With less than 1 % of the total people holding a bank account, access to financial services is extremely limited in the CAR. Microfinance accounts only for 1 % of the total credit facilities, serving 0.5 % of the people. Low levels of mobile penetration – which stand at 30 %, a significantly lower % than in the rest of the continent – dampen the potential expansion of access to financial services through mobile technology.

Bank branches and ATMs are concentrated in three towns, with 71 % of total branches located in Bangui. The post office is in charge of the postal savings bank, primarily serving for fee payments to civil servants, a minimal % of which holds, however, a savings account.

The supervision of commercial banks and micro finance institutions is conducted by the Central African Banking Commission (COBAC), as for all Central African Economic and Monetary Community (CEMAC) member states.

No stock market exists in the CAR, but two parallel independent stock exchanges are under construction in the CEMAC. Beyond that, the country has no money market, no securities market, and no foreign exchange market.

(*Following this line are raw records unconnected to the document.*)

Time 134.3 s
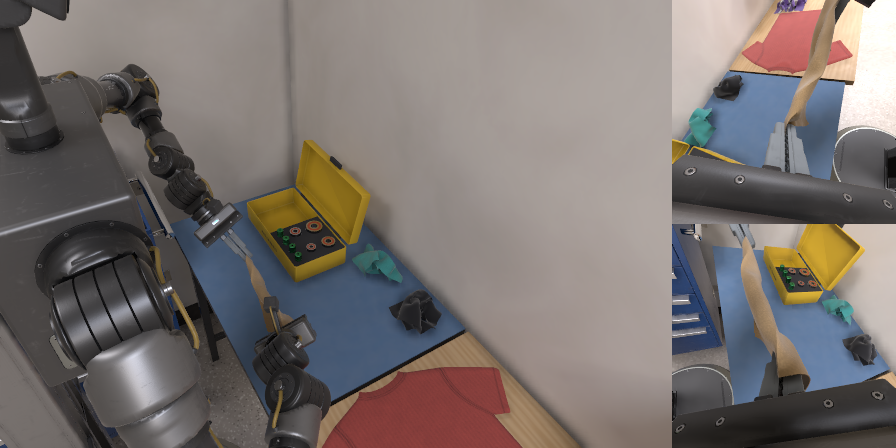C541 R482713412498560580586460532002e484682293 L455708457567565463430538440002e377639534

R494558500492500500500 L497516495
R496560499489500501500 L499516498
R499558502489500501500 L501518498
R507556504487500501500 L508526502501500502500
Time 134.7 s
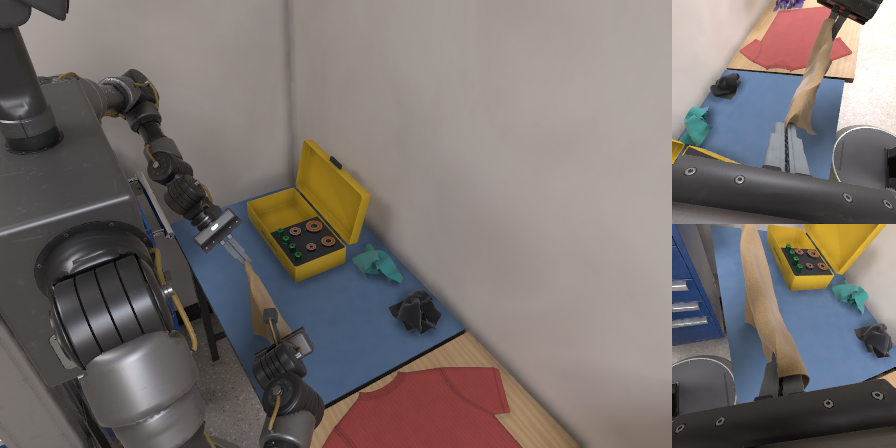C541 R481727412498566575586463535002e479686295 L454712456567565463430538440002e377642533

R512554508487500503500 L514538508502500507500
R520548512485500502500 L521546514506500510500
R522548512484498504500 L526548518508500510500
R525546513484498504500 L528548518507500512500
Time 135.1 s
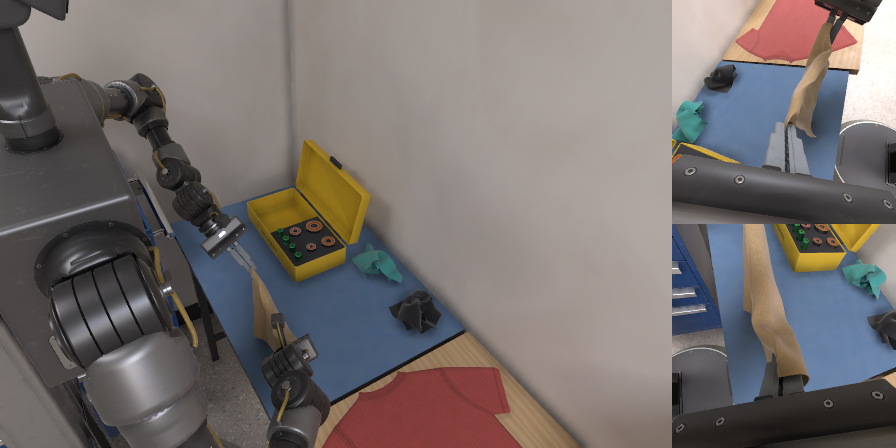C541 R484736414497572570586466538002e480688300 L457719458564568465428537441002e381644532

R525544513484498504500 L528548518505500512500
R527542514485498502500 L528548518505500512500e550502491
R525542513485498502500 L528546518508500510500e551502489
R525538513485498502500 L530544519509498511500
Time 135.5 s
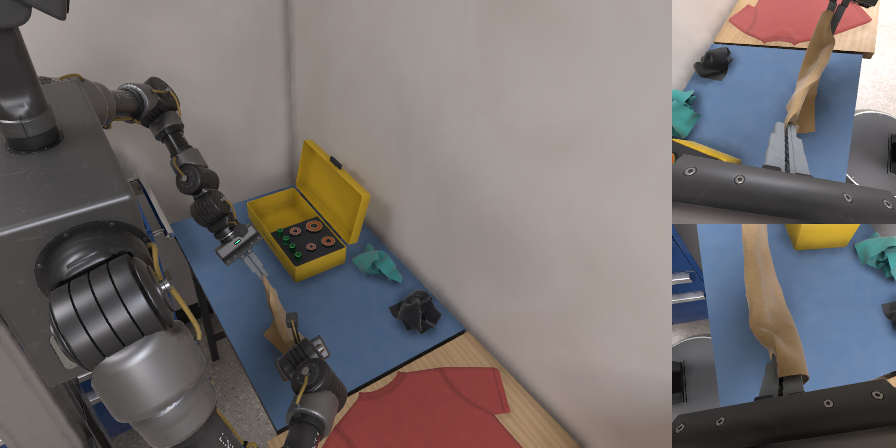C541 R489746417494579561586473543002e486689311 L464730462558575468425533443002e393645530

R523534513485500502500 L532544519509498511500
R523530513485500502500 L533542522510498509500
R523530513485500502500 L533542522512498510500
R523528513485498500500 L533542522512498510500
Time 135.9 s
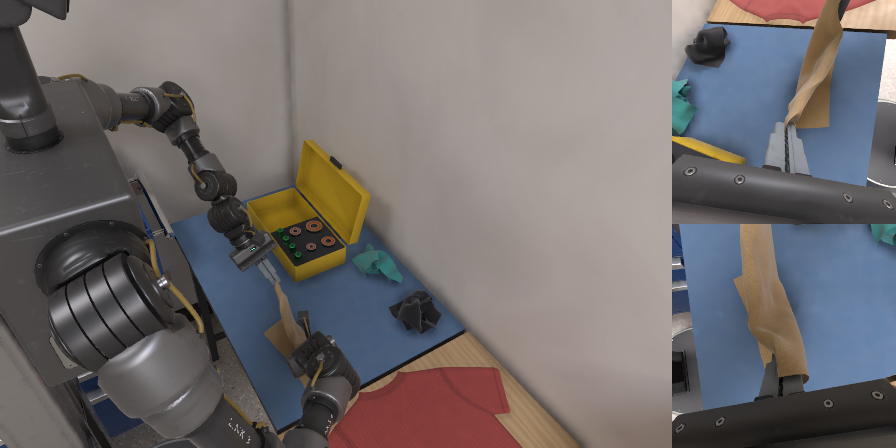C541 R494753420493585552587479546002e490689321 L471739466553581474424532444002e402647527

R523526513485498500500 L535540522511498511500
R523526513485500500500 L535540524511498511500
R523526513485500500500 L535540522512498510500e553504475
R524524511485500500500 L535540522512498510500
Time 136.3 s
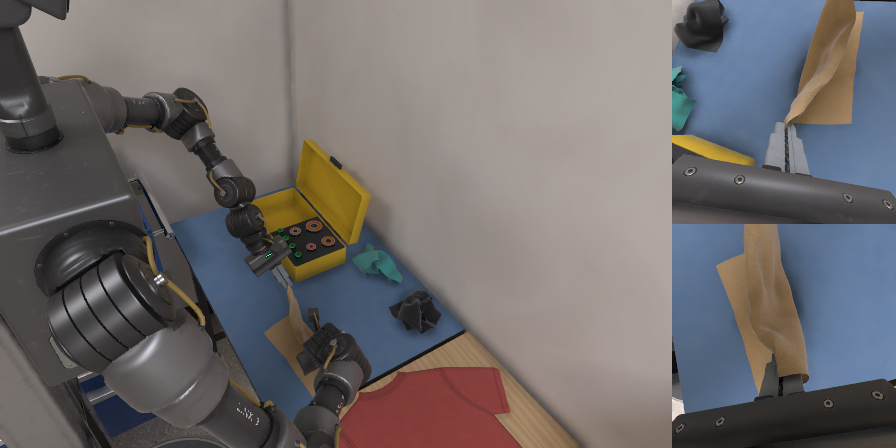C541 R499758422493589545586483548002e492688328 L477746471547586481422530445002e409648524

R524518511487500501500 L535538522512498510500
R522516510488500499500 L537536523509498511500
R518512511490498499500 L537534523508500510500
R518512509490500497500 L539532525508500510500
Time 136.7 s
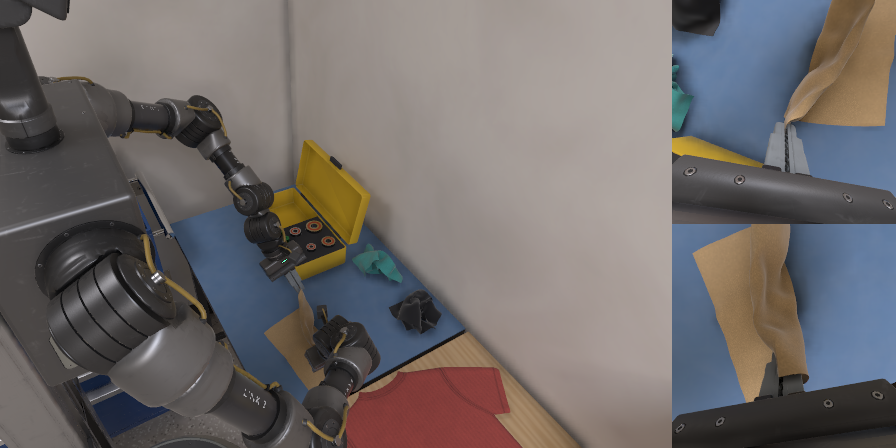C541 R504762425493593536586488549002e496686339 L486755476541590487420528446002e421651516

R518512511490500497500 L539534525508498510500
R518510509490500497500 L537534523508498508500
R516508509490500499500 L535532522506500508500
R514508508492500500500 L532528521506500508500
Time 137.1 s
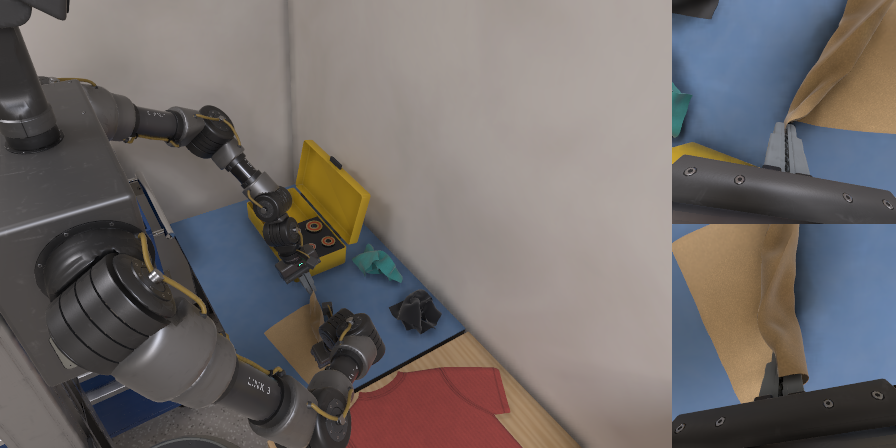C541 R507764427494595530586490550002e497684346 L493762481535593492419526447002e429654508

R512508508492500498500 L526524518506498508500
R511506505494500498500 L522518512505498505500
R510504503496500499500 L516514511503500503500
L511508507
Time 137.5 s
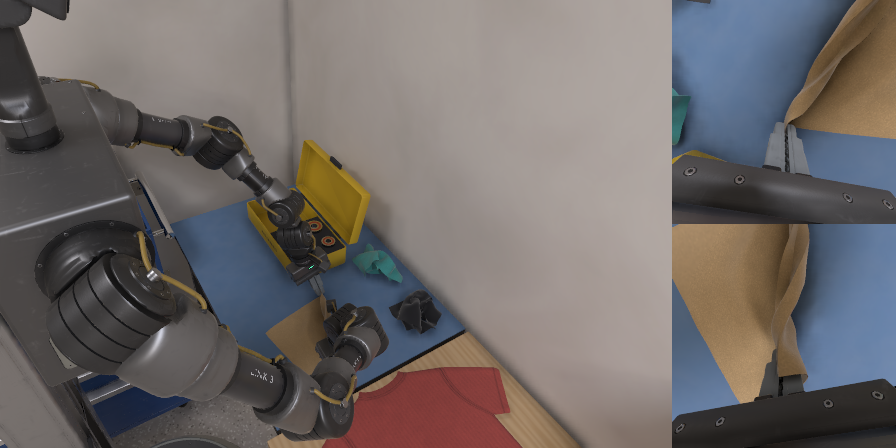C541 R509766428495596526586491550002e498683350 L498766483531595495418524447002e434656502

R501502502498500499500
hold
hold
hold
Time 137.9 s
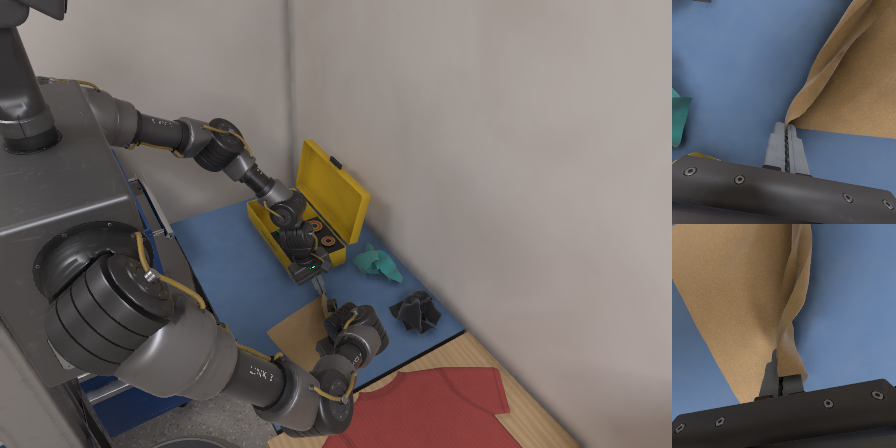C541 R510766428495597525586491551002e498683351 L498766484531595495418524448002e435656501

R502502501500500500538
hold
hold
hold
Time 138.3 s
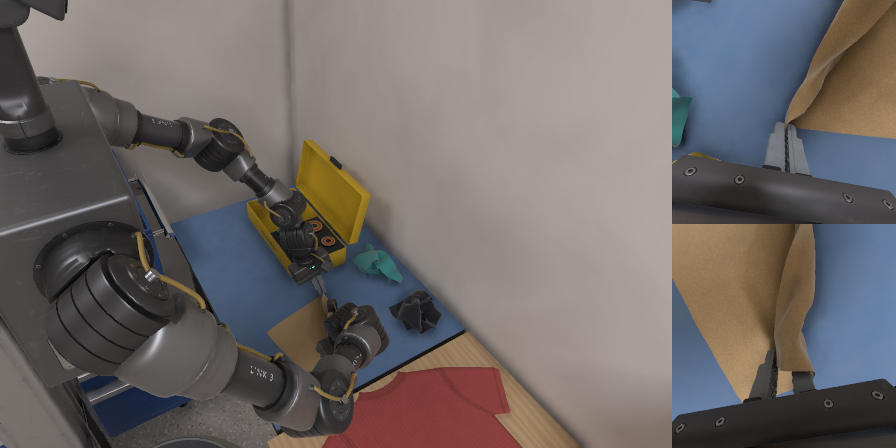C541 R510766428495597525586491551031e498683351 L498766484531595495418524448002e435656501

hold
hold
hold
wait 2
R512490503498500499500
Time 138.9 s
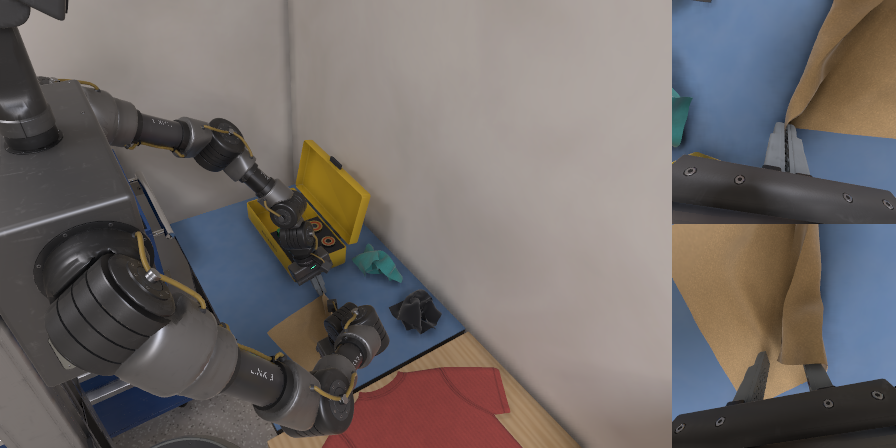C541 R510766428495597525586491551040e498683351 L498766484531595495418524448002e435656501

Equity investment financial institutions, leasing, licensed venture capital and/or factoring companies are absent from the country’s economy, their development hampered by the lack of the necessary legal, prudential, and regulatory frameworks.

Two insurance companies operate in the CAR, regulated by the Inter-African Conference on Insurance Markets (CIMA) in Gabon, which conducts the supervision of insurance companies in 16 African nations.

Due to uncertainties in legal enforcement, particularly in the housing finance market, long-term finance arrangements are scarce.

The CAR is member of the CEMAC, a customs and monetary union which as well includes Cameroon, Chad, Congo, Equatorial Guinea, and Gabon. Since the ratification of the CEMAC treaty in 1999, the region has been heading towards fuller economic and monetary integration.